A perfect surveillance system of low prevalence areas should be sensitive to detect all outbreaks at an early stage, but at the same time specific, to avoid raising the alarm without necessity. Laveissière and others12 explored the idea of using samples collected on filter paper as a surveillance tool in Côte d'Ivoire. Higher population coverage was achieved by general health workers collecting samples on filter paper over a 2-month period than by a mobile team spending 10 days in the same region; the latter approach being five times more costly.

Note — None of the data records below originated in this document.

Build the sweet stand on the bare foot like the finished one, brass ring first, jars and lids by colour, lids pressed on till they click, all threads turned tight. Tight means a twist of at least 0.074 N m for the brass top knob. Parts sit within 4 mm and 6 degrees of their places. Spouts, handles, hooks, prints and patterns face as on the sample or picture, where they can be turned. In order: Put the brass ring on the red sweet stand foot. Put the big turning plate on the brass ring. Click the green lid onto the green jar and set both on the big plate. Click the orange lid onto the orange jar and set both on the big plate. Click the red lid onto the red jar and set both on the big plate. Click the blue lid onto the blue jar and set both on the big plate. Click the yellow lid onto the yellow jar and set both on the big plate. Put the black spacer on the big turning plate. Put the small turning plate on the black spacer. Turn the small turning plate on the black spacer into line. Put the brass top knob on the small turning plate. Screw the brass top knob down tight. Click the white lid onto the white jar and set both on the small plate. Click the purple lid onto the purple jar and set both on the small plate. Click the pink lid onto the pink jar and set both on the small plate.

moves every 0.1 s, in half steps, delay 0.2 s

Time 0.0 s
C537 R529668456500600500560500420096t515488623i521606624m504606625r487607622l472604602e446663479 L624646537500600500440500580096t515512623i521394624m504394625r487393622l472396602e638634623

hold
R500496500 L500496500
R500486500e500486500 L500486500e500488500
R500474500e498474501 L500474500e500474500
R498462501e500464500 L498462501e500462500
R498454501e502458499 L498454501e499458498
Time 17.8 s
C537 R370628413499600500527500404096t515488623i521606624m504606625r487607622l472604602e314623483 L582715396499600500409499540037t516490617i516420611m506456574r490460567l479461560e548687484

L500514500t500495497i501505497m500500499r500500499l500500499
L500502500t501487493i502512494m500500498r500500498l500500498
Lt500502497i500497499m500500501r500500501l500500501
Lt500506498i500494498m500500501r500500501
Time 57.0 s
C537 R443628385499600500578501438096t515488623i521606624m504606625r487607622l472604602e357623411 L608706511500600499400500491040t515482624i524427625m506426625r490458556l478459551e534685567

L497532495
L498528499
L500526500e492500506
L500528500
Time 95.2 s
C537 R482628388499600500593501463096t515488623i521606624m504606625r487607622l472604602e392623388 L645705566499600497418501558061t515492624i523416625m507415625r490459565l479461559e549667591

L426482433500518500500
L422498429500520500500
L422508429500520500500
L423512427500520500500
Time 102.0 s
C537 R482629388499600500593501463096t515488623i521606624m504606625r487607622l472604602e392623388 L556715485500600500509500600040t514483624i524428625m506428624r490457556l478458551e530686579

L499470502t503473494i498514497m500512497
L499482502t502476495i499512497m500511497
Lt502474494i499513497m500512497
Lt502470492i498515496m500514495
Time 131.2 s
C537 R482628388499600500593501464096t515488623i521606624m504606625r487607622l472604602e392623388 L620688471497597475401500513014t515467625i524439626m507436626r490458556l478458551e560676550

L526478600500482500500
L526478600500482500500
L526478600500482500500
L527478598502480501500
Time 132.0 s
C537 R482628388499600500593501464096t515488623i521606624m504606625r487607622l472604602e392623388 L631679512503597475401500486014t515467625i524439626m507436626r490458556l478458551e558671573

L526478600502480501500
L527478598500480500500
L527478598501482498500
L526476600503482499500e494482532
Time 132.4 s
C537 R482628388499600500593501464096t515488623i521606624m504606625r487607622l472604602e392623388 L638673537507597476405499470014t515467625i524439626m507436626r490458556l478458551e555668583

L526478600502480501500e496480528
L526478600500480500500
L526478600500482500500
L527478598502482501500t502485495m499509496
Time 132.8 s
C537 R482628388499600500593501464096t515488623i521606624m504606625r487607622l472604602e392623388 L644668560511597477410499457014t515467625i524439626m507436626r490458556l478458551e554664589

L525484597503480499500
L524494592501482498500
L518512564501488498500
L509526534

Whereas Laveissière and others used results of serological tests on filter paper samples to identify individual suspect cases, such approach could, in theory, also be used to identify “suspect villages” in analogy with the system of lot quality assurance sampling (LQAS) used to monitor vaccination coverage and other healthcare programs.13,14 In LQAS, the population is regrouped into lots and a random sample is then taken from each lot. The lot is rejected if the number of defects observed in the sample exceeds a maximum specified limit (or “threshold”). In our case, a village would be a lot and the number of defects in the sample would equate the number of positive results on HAT serological tests. Any LQAS scheme has to identify the sample size to be tested per lot and the “threshold” value within that sample that leads to rejection of the whole lot. For HAT surveillance, the scheme should take into account the probability of false positive serological results, which are more frequent at low prevalence of disease.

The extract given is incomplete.